Kinds of a shame; I’ve run across some interesting art and architecture at airports.
This seems excessively harsh - we’ve had posters here point out how helpful these were when suffering injuries, or poor health. For that matter, at DIA (Denver International) we’ve got people who just came from sea level to a mile up! Do you think, maybe, perhaps, that they’re going to suffer and tire more easily and welcome such efforts crossing terminals that go almost a mile?
Or people that (as I pointed out in my personal example) have already been stuck in the travel circus for hours just getting to the airport, plus possibly other connecting flights and airports?
I don’t have a magical way to identify those that are lazy (as if that’s wrong), or are just damn tired, and I double you have the means as well.
So yeah, let’s all be a touch less judge-y and try to not make the horror of airport travel worse for anyone else if we can help it.
And what about airport staff pushing people in wheelchairs or transporting them down the concourse in motorized vehicles making beeping sounds? How annoying and inconvenient for the rest of us who must get out of the way.

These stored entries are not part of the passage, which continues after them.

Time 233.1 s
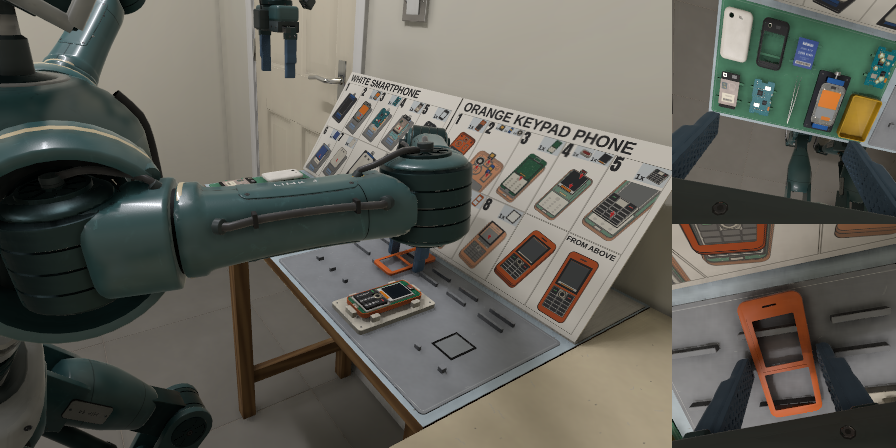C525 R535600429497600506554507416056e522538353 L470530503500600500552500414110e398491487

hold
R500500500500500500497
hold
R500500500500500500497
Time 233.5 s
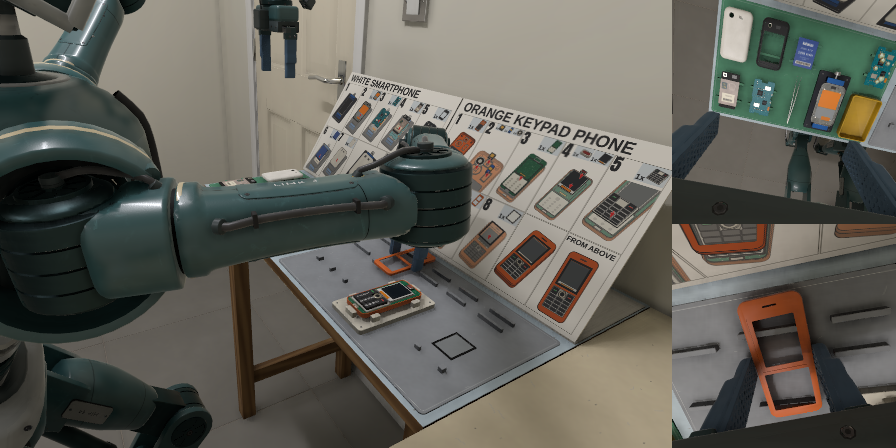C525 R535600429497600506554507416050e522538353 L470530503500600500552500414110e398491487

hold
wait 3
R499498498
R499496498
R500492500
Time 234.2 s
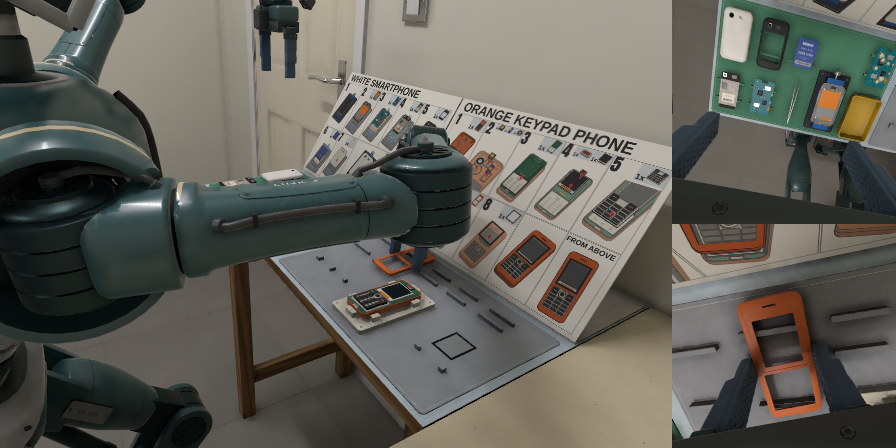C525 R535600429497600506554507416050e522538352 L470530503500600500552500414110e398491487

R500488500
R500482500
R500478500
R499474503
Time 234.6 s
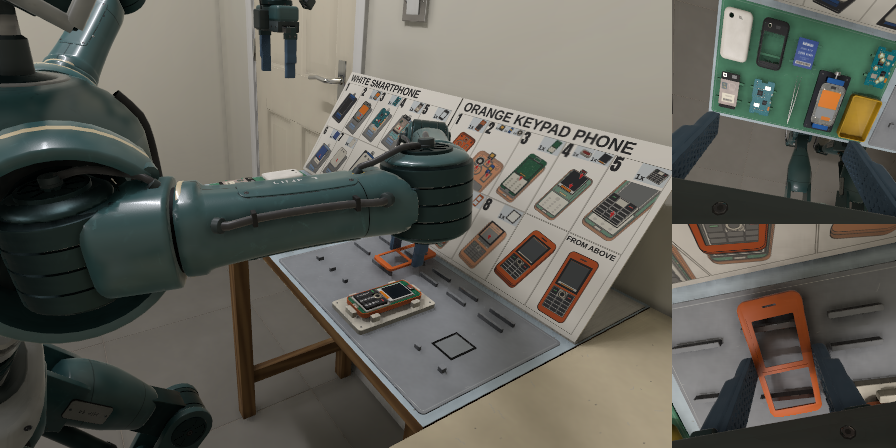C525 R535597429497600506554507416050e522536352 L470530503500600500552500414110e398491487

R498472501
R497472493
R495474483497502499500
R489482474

It seems to me that the closest thing we have to Royalty in America are the people that get to ride in those little carts through the airport. Don’t you hate these things? They come out of nowhere. Beep beep, “Cart people, look out, cart people! Look out!” We all scurry out of the way like worthless peasants. “Ooh! It’s cart people! I hope we didn’t slow you down. Wave to the cart people, Timmy, they’re the best people in the world.” You know, if you’re too fat, slow and disoriented to get to your gate on time, you’re not ready for air travel.
Interestingly enough, he goes on to say:
The other people I hate are the people that get on to the moving walkway and then just stand there. Like it’s a ride? Excuse me, there’s no animated pirates or bears along the way here. Do your legs work at all?
In my travel last year, a month before I had hip replacement surgery, our plane landed at gate A #, and our connecting flight took off from gate F #. The 2nd flight was actually loading when our 1st flight was landing, and hadn’t even reached the gate. So we had to run across the airport. Hey Seinfeld! You try running with a fucking arthritic hip and an arthritic knee and a cane, toting a fucking suitcase from one end of a major airport to the other and see how fast you can be!